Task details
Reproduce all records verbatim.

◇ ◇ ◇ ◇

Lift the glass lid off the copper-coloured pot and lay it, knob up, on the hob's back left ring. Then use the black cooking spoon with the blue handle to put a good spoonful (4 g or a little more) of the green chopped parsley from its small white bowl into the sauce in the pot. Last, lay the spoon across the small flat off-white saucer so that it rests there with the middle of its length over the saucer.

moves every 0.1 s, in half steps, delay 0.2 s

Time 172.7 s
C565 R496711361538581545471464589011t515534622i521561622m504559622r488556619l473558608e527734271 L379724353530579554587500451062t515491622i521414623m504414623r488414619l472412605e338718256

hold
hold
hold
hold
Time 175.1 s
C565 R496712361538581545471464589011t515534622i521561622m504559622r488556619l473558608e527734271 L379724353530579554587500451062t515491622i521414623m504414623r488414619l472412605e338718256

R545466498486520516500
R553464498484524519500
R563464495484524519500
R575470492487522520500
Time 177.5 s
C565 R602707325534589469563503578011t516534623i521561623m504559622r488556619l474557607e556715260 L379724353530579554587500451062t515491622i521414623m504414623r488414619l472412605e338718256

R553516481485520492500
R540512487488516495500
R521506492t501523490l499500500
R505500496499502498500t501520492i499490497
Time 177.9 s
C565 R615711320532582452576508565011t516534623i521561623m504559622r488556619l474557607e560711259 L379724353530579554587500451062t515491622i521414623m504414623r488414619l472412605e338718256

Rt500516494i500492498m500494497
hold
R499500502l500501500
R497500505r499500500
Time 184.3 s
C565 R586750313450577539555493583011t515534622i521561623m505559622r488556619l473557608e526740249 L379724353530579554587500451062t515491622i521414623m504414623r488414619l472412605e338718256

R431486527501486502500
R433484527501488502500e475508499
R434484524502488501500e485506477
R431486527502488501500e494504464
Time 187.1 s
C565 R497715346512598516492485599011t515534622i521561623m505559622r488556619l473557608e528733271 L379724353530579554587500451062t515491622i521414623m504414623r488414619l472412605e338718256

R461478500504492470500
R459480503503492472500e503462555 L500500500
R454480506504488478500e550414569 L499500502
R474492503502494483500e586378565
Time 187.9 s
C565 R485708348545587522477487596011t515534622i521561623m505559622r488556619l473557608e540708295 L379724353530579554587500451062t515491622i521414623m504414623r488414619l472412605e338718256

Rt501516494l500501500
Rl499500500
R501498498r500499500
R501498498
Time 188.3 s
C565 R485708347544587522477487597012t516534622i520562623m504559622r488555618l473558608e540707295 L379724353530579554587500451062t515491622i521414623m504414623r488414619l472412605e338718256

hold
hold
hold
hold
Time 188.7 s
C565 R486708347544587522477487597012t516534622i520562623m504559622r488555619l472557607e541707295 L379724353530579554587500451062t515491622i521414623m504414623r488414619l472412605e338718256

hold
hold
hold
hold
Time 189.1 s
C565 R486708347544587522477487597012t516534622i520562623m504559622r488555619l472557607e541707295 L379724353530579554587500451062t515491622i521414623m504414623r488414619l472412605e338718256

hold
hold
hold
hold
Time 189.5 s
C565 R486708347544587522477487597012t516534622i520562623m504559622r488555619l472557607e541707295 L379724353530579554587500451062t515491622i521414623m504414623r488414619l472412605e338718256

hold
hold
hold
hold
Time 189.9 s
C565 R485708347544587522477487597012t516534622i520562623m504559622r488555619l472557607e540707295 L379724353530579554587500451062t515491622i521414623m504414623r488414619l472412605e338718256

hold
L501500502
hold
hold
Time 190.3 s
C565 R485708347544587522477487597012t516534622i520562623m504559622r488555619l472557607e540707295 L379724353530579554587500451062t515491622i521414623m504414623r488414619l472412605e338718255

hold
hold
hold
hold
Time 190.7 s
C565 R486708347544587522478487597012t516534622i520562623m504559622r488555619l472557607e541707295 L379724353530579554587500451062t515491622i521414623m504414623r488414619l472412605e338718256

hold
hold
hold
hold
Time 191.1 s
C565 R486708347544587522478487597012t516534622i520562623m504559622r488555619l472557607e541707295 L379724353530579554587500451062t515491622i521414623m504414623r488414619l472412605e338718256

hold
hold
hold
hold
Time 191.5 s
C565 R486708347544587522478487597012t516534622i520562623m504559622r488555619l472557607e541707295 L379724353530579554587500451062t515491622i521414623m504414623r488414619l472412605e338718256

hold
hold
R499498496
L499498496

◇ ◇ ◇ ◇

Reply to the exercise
Lift the glass lid off the copper-coloured pot and lay it, knob up, on the hob's back left ring. Then use the black cooking spoon with the blue handle to put a good spoonful (4 g or a little more) of the green chopped parsley from its small white bowl into the sauce in the pot. Last, lay the spoon across the small flat off-white saucer so that it rests there with the middle of its length over the saucer.

moves every 0.1 s, in half steps, delay 0.2 s

Time 172.7 s
C565 R496711361538581545471464589011t515534622i521561622m504559622r488556619l473558608e527734271 L379724353530579554587500451062t515491622i521414623m504414623r488414619l472412605e338718256

hold
hold
hold
hold
Time 175.1 s
C565 R496712361538581545471464589011t515534622i521561622m504559622r488556619l473558608e527734271 L379724353530579554587500451062t515491622i521414623m504414623r488414619l472412605e338718256

R545466498486520516500
R553464498484524519500
R563464495484524519500
R575470492487522520500
Time 177.5 s
C565 R602707325534589469563503578011t516534623i521561623m504559622r488556619l474557607e556715260 L379724353530579554587500451062t515491622i521414623m504414623r488414619l472412605e338718256

R553516481485520492500
R540512487488516495500
R521506492t501523490l499500500
R505500496499502498500t501520492i499490497
Time 177.9 s
C565 R615711320532582452576508565011t516534623i521561623m504559622r488556619l474557607e560711259 L379724353530579554587500451062t515491622i521414623m504414623r488414619l472412605e338718256

Rt500516494i500492498m500494497
hold
R499500502l500501500
R497500505r499500500
Time 184.3 s
C565 R586750313450577539555493583011t515534622i521561623m505559622r488556619l473557608e526740249 L379724353530579554587500451062t515491622i521414623m504414623r488414619l472412605e338718256

R431486527501486502500
R433484527501488502500e475508499
R434484524502488501500e485506477
R431486527502488501500e494504464
Time 187.1 s
C565 R497715346512598516492485599011t515534622i521561623m505559622r488556619l473557608e528733271 L379724353530579554587500451062t515491622i521414623m504414623r488414619l472412605e338718256

R461478500504492470500
R459480503503492472500e503462555 L500500500
R454480506504488478500e550414569 L499500502
R474492503502494483500e586378565
Time 187.9 s
C565 R485708348545587522477487596011t515534622i521561623m505559622r488556619l473557608e540708295 L379724353530579554587500451062t515491622i521414623m504414623r488414619l472412605e338718256

Rt501516494l500501500
Rl499500500
R501498498r500499500
R501498498
Time 188.3 s
C565 R485708347544587522477487597012t516534622i520562623m504559622r488555618l473558608e540707295 L379724353530579554587500451062t515491622i521414623m504414623r488414619l472412605e338718256

hold
hold
hold
hold
Time 188.7 s
C565 R486708347544587522477487597012t516534622i520562623m504559622r488555619l472557607e541707295 L379724353530579554587500451062t515491622i521414623m504414623r488414619l472412605e338718256

hold
hold
hold
hold
Time 189.1 s
C565 R486708347544587522477487597012t516534622i520562623m504559622r488555619l472557607e541707295 L379724353530579554587500451062t515491622i521414623m504414623r488414619l472412605e338718256

hold
hold
hold
hold
Time 189.5 s
C565 R486708347544587522477487597012t516534622i520562623m504559622r488555619l472557607e541707295 L379724353530579554587500451062t515491622i521414623m504414623r488414619l472412605e338718256

hold
hold
hold
hold
Time 189.9 s
C565 R485708347544587522477487597012t516534622i520562623m504559622r488555619l472557607e540707295 L379724353530579554587500451062t515491622i521414623m504414623r488414619l472412605e338718256

hold
L501500502
hold
hold
Time 190.3 s
C565 R485708347544587522477487597012t516534622i520562623m504559622r488555619l472557607e540707295 L379724353530579554587500451062t515491622i521414623m504414623r488414619l472412605e338718255

hold
hold
hold
hold
Time 190.7 s
C565 R486708347544587522478487597012t516534622i520562623m504559622r488555619l472557607e541707295 L379724353530579554587500451062t515491622i521414623m504414623r488414619l472412605e338718256

hold
hold
hold
hold
Time 191.1 s
C565 R486708347544587522478487597012t516534622i520562623m504559622r488555619l472557607e541707295 L379724353530579554587500451062t515491622i521414623m504414623r488414619l472412605e338718256

hold
hold
hold
hold
Time 191.5 s
C565 R486708347544587522478487597012t516534622i520562623m504559622r488555619l472557607e541707295 L379724353530579554587500451062t515491622i521414623m504414623r488414619l472412605e338718256

hold
hold
R499498496
L499498496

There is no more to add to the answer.